Layers I
It was beautiful. The sky was just lighting up with the colors of the dawn, the sun stretching and rays of light showing all of their magnificent glory. Red, orange, yellow, all the colors merging, mixing, matching in between. Everything was glorious, beautiful. Everything was one. The light shone on the ground, not too bright, not too harsh, just right. It bounced off the buildings, the magnificent skyscrapers, the glimmering, polished glass windows, glass buildings, the steel shimmering with joy, not with the heat of mirages. The sound was the sighing of cars, the humming of engines, fumes, that did not smell, birds that were pecking for food, peckish, fat, wide, calm. The smell of yeasty bagels and dark black ‘caw-fee’. The air tasted of dreams and of ambition.
The buildings were magnificent, skyscrapers that kissed the top of the world. Those that lived in the clouds would see the world down below, the kingdom of their labor, if they ever stayed in this one of many of their residences for long enough. Those that worked in this olympus of the world would appreciate the views below if they ever stopped being concerned about continuing to work in the skies. Billboards lined the square. Light shining off of them, bright, glaring, but warm and embracing. Showing the world the glory of this city, this iconic city, those iconic billboards. This was a city for the young. The young shall inherit the earth.

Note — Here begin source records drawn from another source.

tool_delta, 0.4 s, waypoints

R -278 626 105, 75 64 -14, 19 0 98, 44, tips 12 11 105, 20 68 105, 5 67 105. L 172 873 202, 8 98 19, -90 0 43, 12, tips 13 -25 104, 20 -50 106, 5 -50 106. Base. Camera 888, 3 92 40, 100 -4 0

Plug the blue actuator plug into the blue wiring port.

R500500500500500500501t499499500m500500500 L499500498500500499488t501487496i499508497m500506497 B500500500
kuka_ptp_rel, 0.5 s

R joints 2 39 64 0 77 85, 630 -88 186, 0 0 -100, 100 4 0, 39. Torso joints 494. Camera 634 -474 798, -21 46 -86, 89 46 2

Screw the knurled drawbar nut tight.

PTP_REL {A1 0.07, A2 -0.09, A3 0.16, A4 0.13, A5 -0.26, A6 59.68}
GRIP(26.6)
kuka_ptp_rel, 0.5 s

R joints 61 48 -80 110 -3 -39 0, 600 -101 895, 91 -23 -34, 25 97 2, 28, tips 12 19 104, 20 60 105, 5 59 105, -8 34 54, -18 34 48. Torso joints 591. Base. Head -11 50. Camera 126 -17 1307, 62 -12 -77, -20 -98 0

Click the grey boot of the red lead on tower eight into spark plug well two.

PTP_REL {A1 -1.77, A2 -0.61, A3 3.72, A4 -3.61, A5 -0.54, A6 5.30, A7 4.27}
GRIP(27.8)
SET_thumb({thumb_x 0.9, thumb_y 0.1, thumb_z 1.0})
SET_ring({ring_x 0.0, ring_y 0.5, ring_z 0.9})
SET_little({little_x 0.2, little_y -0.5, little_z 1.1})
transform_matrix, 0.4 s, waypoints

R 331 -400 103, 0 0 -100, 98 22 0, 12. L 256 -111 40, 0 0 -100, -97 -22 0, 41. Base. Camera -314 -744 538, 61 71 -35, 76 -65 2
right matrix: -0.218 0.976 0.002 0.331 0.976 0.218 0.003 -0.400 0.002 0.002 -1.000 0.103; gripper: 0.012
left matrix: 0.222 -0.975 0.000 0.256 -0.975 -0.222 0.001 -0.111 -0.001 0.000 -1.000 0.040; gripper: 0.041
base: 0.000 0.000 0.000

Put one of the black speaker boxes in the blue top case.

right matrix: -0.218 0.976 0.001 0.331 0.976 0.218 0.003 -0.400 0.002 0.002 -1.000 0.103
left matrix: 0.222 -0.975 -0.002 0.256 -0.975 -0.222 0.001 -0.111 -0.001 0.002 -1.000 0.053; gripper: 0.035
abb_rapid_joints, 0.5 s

The streets were a ramshackle grid of chaos, arranged in no particular order, in this lovingly named square. Here more than others in the city was the most space for those with cameras strapped around their necks, cameras no more, phones strapped to their hands, to walk. At the moment, there were a few pipes, funnels like chimneys, letting off steam from the ground below. There were a few bright yellow cabs, there were a few cars. It was still too early for the people to be getting to work.
The buildings gleamed and shone in the greatest city on the planet. In its most iconic square, the things that never sleep were keeping the legend alive. The billboards lit up the sky in this most iconic of squares. Hot dog vendors, halal cart vendors, honey roasted nut vendors were unlatching their steel carts off of their cars. Around them, the signs on buildings glimmered like christmas lights. Black boards reeled off news, information running through them at the speed of light. In this tribute to capitalism, the forgotten lay forgotten. Beneath blankets that were too thin, clothes that were too torn and bedraggled, their faces untrimmed, unwashed for so many days. In this land of excess, there were those that had none. The rest chose to see them as invisible. They smelled but none noticed, none bothered to pay them any heed, any attention. For they were far too engrossed in their own worries and problems. In the land of plenty, in eden itself, peel away just one layer, and you would see all the flaws of heaven itself.